Inicialmente, tínhamos a ideia de preparar um debate na forma de júri simulado, um recurso didático que tem produzido interessantes resultados em debates sociocientíficos (BERNARDO et al., 2013). Todavia, frente ao teor do tema escolhido (energia nuclear), temíamos que o modelo de júri simulado polarizasse muito as opiniões, colocando a energia nuclear como herói ou vilão e não permitindo a aparição de opiniões mais diversas e contextualizadas, uma vez que “em atividades de júri simulado, os estudantes podem assumir diferentes papéis enunciativos, tais como defensor, oponente ou juiz dos argumentos produzidos” (VIEIRA et al., 2014, p.205). Assim, observamos que seria necessária uma dinâmica que permitisse a presença de diversas vozes sobre o assunto da energia nuclear, vozes vindas das comunidades locais que possuem usinas instaladas nas cidades onde vivem, dos representantes políticos em assuntos nucleares, dos representantes empresariais do setor nuclear brasileiro e das sociedades científicas envolvidas. Escolhemos, portanto, um modelo de audiência pública simulada.

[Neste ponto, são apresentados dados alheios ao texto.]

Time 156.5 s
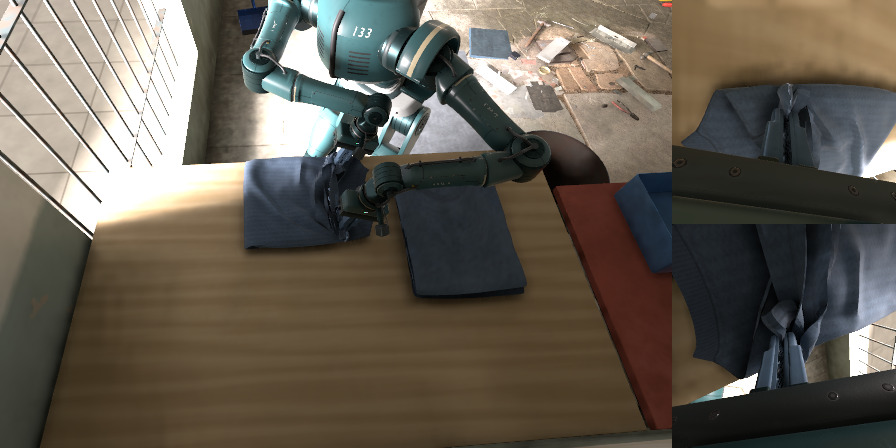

O role-play educacional, atividade na qual os estudantes assumem um papel ficcional e realizam ações em nome de um personagem, possui características que permitem aos estudantes engajarem-se física e mentalmente nas aulas, a expressarem-se em contextos científicos e a desenvolver o entendimento de conceitos complexos (MCSHARRY e JONES, 2000; CROW e NELSON, 2015). Dessa forma, a audiência pública simulada que realizamos contou com elementos de role-play educacional, na qual cada dupla de estudantes seria responsável por representar as opiniões de setores de interesse em relação à questão nuclear brasileira. Os quatro setores estabelecidos foram: os moradores do município de Angra dos Reis, representantes políticos diretamente envolvidos com assuntos nucleares,

representantes de empresas do setor nuclear e membros da Diretoria da Sociedade Brasileira de Física (SBF). A escolha dos quatro setores foi feita pelo pesquisador.

Como tínhamos um número ímpar de estudantes (o estudante Bernardo não pôde participar da atividade 04), formamos três duplas e um estudante trabalhou sozinho. As duplas não foram formadas pelo pesquisador ou pela professora da disciplina, mas decididas pelos próprios estudantes. As carteiras foram dispostas em semicírculo, a professora da disciplina posicionou-se em um dos extremos da sala e o pesquisador sentou-se de frente para os estudantes, como representando na figura abaixo.

Figura 05 - Organização dos participantes durante a atividade 04.

Durante as atividades 01, 02 e 03 e 04, as interações discursivas foram todas registradas em vídeo, para posterior transcrição e análise.